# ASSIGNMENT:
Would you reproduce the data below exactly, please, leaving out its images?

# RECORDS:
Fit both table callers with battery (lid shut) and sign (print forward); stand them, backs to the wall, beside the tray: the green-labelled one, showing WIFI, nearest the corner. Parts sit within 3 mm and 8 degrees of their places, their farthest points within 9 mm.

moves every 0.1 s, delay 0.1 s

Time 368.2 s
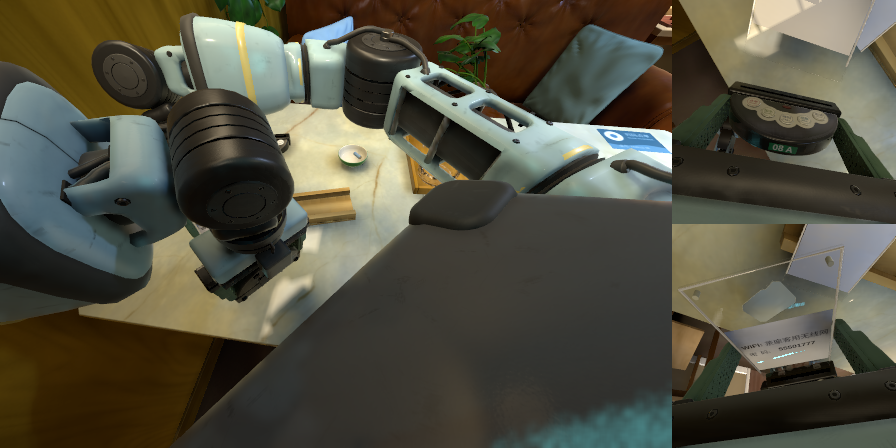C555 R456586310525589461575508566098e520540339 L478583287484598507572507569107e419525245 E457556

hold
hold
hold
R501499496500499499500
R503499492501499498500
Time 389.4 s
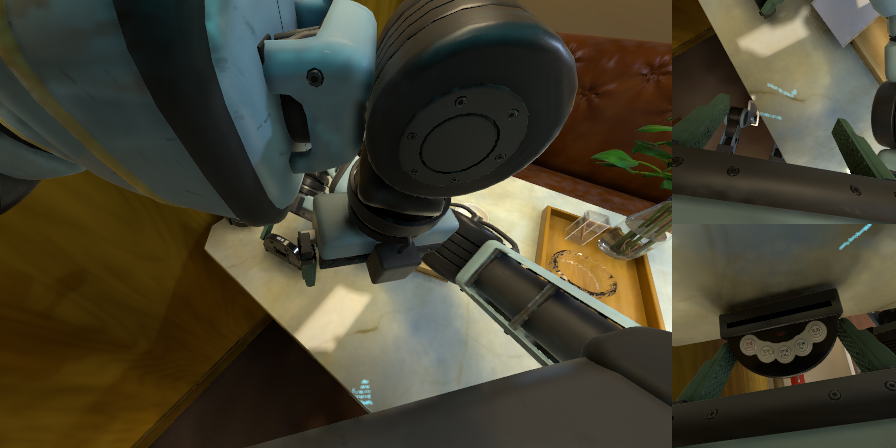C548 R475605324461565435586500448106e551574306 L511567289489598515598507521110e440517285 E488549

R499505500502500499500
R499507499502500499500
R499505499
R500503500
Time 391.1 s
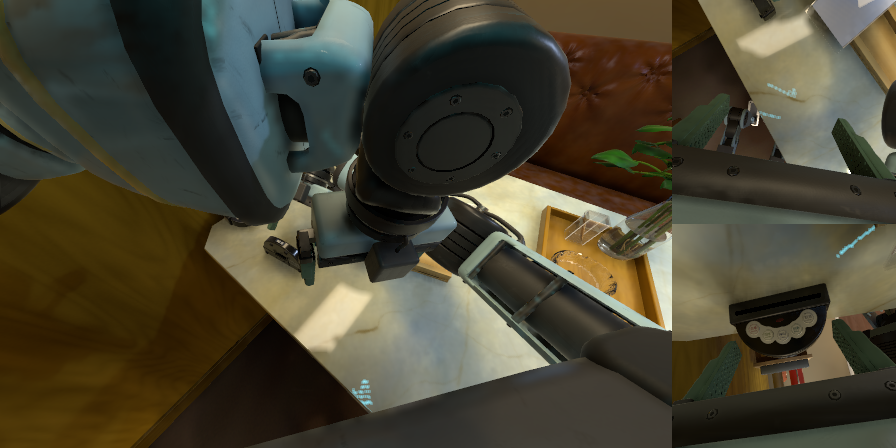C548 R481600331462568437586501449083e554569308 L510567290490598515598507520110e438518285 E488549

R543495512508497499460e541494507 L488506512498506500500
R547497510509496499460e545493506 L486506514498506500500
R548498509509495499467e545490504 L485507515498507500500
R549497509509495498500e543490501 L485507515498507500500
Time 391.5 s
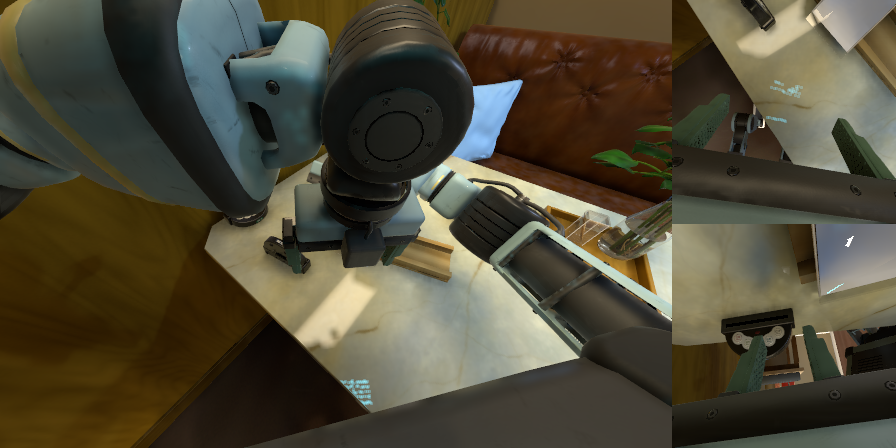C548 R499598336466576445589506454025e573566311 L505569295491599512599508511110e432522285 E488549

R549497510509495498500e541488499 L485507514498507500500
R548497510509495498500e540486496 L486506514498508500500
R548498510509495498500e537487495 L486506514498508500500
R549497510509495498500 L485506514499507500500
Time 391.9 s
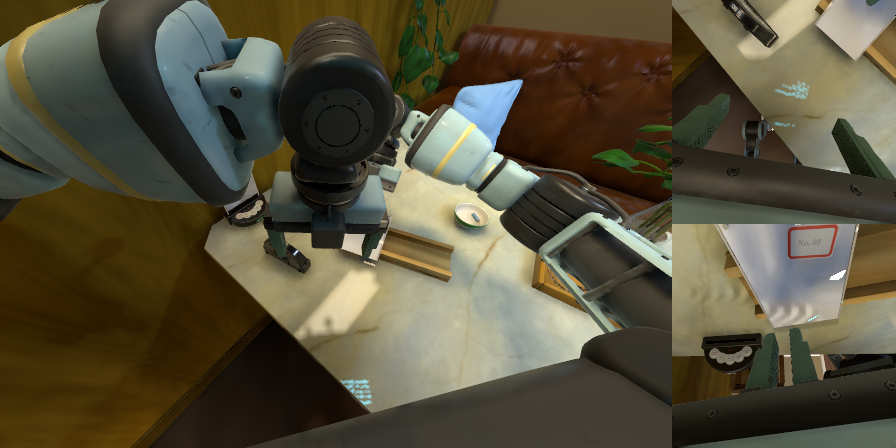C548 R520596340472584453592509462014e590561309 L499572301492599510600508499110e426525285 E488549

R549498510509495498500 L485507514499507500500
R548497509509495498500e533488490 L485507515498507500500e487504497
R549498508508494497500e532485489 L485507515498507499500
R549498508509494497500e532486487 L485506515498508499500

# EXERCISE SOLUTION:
Fit both table callers with battery (lid shut) and sign (print forward); stand them, backs to the wall, beside the tray: the green-labelled one, showing WIFI, nearest the corner. Parts sit within 3 mm and 8 degrees of their places, their farthest points within 9 mm.

moves every 0.1 s, delay 0.1 s

Time 368.2 s
C555 R456586310525589461575508566098e520540339 L478583287484598507572507569107e419525245 E457556

hold
hold
hold
R501499496500499499500
R503499492501499498500
Time 389.4 s
C548 R475605324461565435586500448106e551574306 L511567289489598515598507521110e440517285 E488549

R499505500502500499500
R499507499502500499500
R499505499
R500503500
Time 391.1 s
C548 R481600331462568437586501449083e554569308 L510567290490598515598507520110e438518285 E488549

R543495512508497499460e541494507 L488506512498506500500
R547497510509496499460e545493506 L486506514498506500500
R548498509509495499467e545490504 L485507515498507500500
R549497509509495498500e543490501 L485507515498507500500
Time 391.5 s
C548 R499598336466576445589506454025e573566311 L505569295491599512599508511110e432522285 E488549

R549497510509495498500e541488499 L485507514498507500500
R548497510509495498500e540486496 L486506514498508500500
R548498510509495498500e537487495 L486506514498508500500
R549497510509495498500 L485506514499507500500
Time 391.9 s
C548 R520596340472584453592509462014e590561309 L499572301492599510600508499110e426525285 E488549

R549498510509495498500 L485507514499507500500
R548497509509495498500e533488490 L485507515498507500500e487504497
R549498508508494497500e532485489 L485507515498507499500
R549498508509494497500e532486487 L485506515498508499500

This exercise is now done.